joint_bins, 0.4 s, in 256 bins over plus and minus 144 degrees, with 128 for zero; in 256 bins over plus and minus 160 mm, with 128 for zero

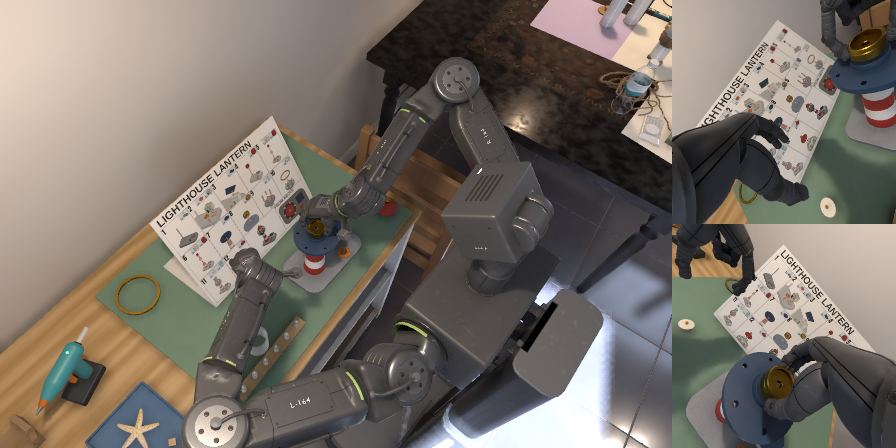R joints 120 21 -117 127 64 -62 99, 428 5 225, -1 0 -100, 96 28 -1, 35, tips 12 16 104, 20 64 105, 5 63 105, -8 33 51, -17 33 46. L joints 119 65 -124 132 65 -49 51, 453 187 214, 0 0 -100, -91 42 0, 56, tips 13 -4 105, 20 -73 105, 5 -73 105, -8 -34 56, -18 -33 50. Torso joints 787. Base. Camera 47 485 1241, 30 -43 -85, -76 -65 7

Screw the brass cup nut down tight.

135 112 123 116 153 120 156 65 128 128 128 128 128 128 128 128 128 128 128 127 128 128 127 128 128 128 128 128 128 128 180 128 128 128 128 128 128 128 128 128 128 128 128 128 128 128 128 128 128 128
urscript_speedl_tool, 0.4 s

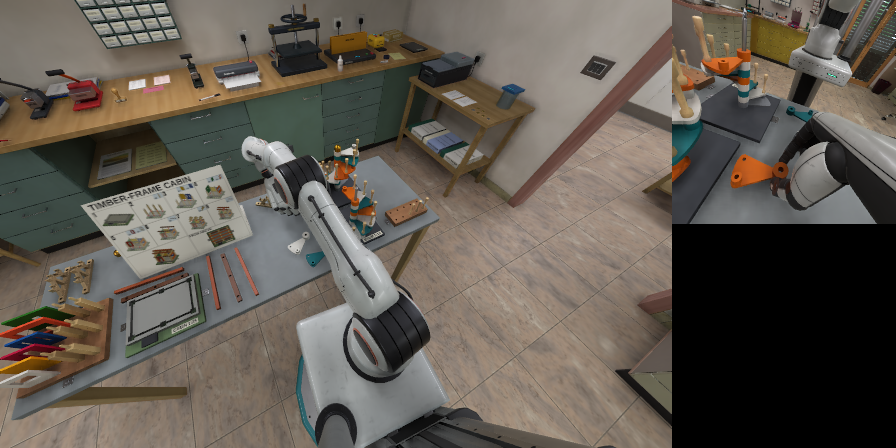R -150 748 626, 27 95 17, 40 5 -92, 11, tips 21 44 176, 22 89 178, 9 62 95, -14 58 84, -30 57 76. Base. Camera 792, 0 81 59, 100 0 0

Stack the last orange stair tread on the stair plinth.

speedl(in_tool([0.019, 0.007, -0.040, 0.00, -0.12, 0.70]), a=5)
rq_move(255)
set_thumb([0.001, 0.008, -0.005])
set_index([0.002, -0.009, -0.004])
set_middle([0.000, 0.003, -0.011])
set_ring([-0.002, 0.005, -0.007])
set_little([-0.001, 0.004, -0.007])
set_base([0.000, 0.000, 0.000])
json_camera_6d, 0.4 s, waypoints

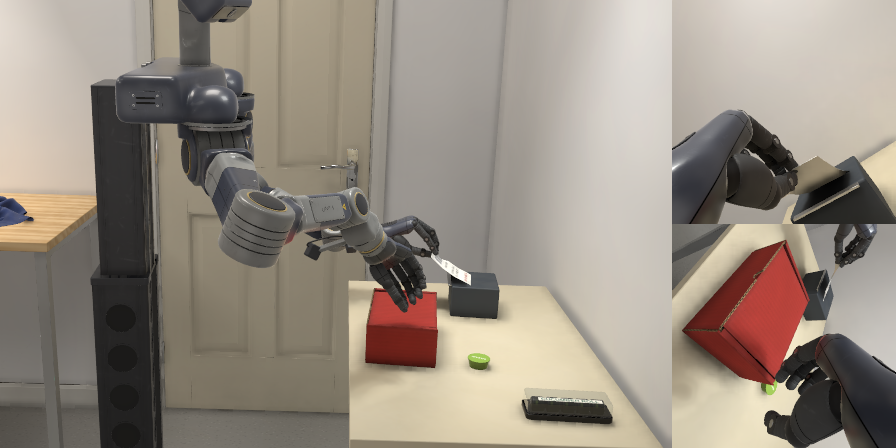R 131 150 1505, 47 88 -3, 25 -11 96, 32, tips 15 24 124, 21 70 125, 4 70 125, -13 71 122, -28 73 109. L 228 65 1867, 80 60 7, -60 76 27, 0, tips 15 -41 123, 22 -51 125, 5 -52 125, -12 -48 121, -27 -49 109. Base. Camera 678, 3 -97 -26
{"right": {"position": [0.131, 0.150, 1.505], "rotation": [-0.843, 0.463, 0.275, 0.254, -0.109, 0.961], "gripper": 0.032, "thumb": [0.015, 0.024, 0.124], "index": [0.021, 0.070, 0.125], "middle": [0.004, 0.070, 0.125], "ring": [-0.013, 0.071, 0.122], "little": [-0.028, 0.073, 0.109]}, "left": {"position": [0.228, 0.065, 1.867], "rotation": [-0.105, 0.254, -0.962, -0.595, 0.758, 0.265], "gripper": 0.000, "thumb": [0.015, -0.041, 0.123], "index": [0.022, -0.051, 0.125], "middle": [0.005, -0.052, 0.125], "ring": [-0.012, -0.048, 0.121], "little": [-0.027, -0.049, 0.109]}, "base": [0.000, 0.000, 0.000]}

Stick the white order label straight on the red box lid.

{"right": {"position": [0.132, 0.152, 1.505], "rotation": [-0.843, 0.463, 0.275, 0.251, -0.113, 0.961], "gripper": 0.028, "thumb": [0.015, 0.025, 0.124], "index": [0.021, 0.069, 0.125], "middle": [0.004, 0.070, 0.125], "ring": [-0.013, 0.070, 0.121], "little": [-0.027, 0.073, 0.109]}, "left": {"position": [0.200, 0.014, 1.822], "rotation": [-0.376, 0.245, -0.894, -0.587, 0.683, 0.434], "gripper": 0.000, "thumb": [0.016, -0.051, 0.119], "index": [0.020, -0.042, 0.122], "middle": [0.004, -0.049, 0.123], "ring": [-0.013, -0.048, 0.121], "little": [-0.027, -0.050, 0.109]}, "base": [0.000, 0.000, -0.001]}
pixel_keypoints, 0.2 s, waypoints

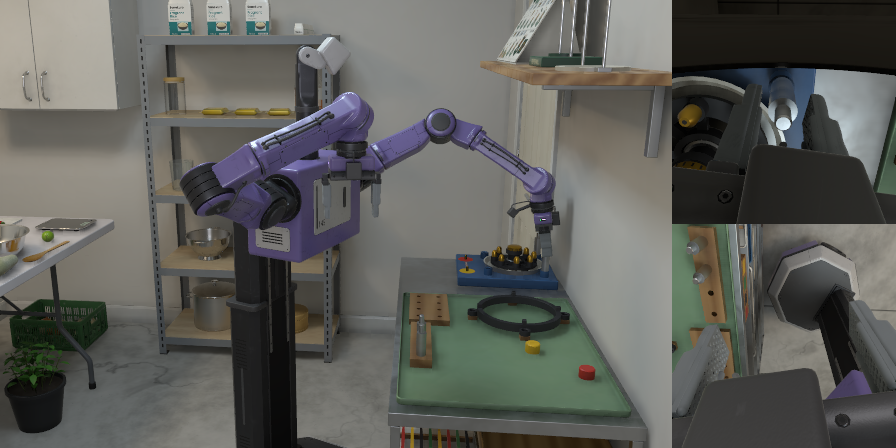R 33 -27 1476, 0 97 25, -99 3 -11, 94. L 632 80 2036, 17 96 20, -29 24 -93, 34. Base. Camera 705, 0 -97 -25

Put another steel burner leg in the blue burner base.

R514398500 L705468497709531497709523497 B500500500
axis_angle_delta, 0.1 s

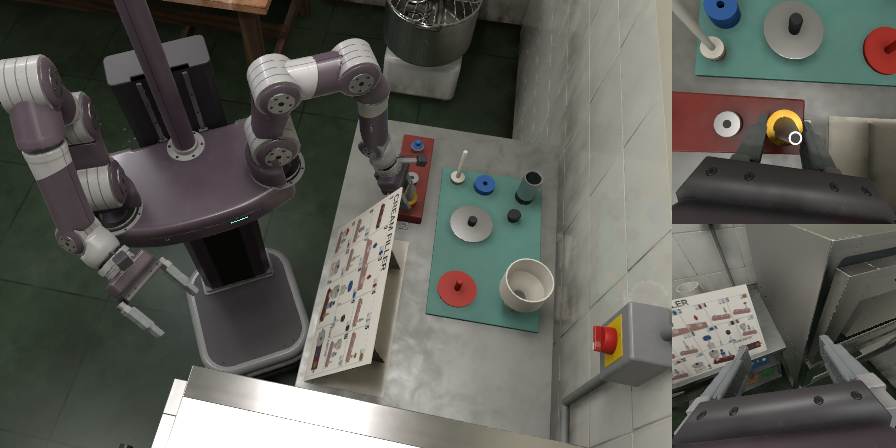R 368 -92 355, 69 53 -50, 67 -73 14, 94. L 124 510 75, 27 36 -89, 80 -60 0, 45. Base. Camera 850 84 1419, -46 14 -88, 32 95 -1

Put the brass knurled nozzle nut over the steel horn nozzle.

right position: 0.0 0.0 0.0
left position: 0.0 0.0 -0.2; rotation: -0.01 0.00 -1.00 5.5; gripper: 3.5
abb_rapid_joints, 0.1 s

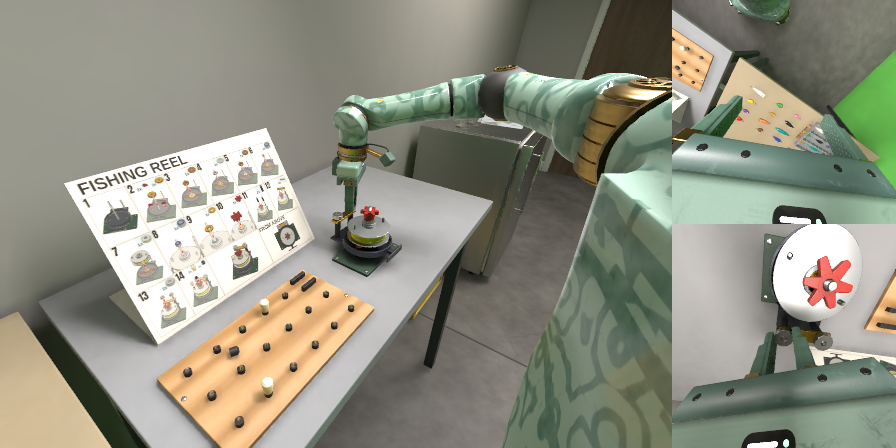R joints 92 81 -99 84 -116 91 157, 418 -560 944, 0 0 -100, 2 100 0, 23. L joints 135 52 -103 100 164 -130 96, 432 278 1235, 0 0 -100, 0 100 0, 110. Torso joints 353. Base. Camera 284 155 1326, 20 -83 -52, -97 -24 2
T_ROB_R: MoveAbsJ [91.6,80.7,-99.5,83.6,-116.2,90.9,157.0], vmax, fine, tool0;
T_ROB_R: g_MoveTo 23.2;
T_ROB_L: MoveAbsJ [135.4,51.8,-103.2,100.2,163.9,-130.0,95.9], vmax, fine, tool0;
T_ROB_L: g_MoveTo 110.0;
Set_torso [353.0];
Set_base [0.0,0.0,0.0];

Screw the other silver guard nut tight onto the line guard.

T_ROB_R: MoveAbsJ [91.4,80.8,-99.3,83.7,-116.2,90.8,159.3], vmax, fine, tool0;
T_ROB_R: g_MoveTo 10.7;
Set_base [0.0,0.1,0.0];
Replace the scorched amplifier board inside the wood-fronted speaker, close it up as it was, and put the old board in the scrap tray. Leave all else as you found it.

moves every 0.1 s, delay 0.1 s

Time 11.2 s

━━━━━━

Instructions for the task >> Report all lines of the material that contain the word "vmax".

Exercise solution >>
T_ROB_R: MoveAbsJ [91.6,80.7,-99.5,83.6,-116.2,90.9,157.0], vmax, fine, tool0;
T_ROB_L: MoveAbsJ [135.4,51.8,-103.2,100.2,163.9,-130.0,95.9], vmax, fine, tool0;
T_ROB_R: MoveAbsJ [91.4,80.8,-99.3,83.7,-116.2,90.8,159.3], vmax, fine, tool0;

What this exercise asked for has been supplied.